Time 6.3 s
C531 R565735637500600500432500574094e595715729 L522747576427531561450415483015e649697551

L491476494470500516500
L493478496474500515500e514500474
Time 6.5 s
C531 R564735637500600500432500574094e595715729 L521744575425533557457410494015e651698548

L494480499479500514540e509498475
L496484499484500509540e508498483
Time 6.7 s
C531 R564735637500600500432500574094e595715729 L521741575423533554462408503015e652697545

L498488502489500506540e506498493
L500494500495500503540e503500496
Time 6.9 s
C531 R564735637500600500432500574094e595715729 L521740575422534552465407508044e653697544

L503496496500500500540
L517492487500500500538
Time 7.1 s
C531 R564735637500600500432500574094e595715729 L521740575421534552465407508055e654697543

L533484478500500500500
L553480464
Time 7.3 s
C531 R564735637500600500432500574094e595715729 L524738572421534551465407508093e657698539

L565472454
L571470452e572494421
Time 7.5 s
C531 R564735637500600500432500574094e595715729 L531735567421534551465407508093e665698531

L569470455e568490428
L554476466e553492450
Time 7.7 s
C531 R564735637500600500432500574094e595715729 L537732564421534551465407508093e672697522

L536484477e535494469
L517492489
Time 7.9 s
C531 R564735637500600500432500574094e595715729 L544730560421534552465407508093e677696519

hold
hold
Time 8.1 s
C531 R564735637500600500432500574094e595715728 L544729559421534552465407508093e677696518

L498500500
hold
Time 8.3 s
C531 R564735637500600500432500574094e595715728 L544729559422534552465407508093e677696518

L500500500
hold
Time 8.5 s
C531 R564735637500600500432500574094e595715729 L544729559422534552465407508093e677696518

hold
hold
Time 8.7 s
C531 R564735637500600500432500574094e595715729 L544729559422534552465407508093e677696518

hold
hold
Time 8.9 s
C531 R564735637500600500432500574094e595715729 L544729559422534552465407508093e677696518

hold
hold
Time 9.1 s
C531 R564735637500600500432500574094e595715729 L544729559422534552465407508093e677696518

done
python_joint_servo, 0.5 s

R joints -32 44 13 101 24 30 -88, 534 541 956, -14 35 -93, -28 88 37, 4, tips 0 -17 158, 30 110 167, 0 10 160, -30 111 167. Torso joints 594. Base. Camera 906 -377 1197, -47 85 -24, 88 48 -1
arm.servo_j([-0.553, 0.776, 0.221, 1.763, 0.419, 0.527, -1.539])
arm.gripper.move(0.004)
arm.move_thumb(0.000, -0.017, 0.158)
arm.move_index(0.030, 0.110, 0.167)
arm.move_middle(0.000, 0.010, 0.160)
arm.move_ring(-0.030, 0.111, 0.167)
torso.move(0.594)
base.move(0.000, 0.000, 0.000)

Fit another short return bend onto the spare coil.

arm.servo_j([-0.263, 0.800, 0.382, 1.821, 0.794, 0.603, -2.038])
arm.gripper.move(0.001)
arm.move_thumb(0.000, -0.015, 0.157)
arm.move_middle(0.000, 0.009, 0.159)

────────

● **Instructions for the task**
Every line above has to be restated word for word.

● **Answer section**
Time 6.3 s
C531 R565735637500600500432500574094e595715729 L522747576427531561450415483015e649697551

L491476494470500516500
L493478496474500515500e514500474
Time 6.5 s
C531 R564735637500600500432500574094e595715729 L521744575425533557457410494015e651698548

L494480499479500514540e509498475
L496484499484500509540e508498483
Time 6.7 s
C531 R564735637500600500432500574094e595715729 L521741575423533554462408503015e652697545

L498488502489500506540e506498493
L500494500495500503540e503500496
Time 6.9 s
C531 R564735637500600500432500574094e595715729 L521740575422534552465407508044e653697544

L503496496500500500540
L517492487500500500538
Time 7.1 s
C531 R564735637500600500432500574094e595715729 L521740575421534552465407508055e654697543

L533484478500500500500
L553480464
Time 7.3 s
C531 R564735637500600500432500574094e595715729 L524738572421534551465407508093e657698539

L565472454
L571470452e572494421
Time 7.5 s
C531 R564735637500600500432500574094e595715729 L531735567421534551465407508093e665698531

L569470455e568490428
L554476466e553492450
Time 7.7 s
C531 R564735637500600500432500574094e595715729 L537732564421534551465407508093e672697522

L536484477e535494469
L517492489
Time 7.9 s
C531 R564735637500600500432500574094e595715729 L544730560421534552465407508093e677696519

hold
hold
Time 8.1 s
C531 R564735637500600500432500574094e595715728 L544729559421534552465407508093e677696518

L498500500
hold
Time 8.3 s
C531 R564735637500600500432500574094e595715728 L544729559422534552465407508093e677696518

L500500500
hold
Time 8.5 s
C531 R564735637500600500432500574094e595715729 L544729559422534552465407508093e677696518

hold
hold
Time 8.7 s
C531 R564735637500600500432500574094e595715729 L544729559422534552465407508093e677696518

hold
hold
Time 8.9 s
C531 R564735637500600500432500574094e595715729 L544729559422534552465407508093e677696518

hold
hold
Time 9.1 s
C531 R564735637500600500432500574094e595715729 L544729559422534552465407508093e677696518

done
python_joint_servo, 0.5 s

R joints -32 44 13 101 24 30 -88, 534 541 956, -14 35 -93, -28 88 37, 4, tips 0 -17 158, 30 110 167, 0 10 160, -30 111 167. Torso joints 594. Base. Camera 906 -377 1197, -47 85 -24, 88 48 -1
arm.servo_j([-0.553, 0.776, 0.221, 1.763, 0.419, 0.527, -1.539])
arm.gripper.move(0.004)
arm.move_thumb(0.000, -0.017, 0.158)
arm.move_index(0.030, 0.110, 0.167)
arm.move_middle(0.000, 0.010, 0.160)
arm.move_ring(-0.030, 0.111, 0.167)
torso.move(0.594)
base.move(0.000, 0.000, 0.000)

Fit another short return bend onto the spare coil.

arm.servo_j([-0.263, 0.800, 0.382, 1.821, 0.794, 0.603, -2.038])
arm.gripper.move(0.001)
arm.move_thumb(0.000, -0.015, 0.157)
arm.move_middle(0.000, 0.009, 0.159)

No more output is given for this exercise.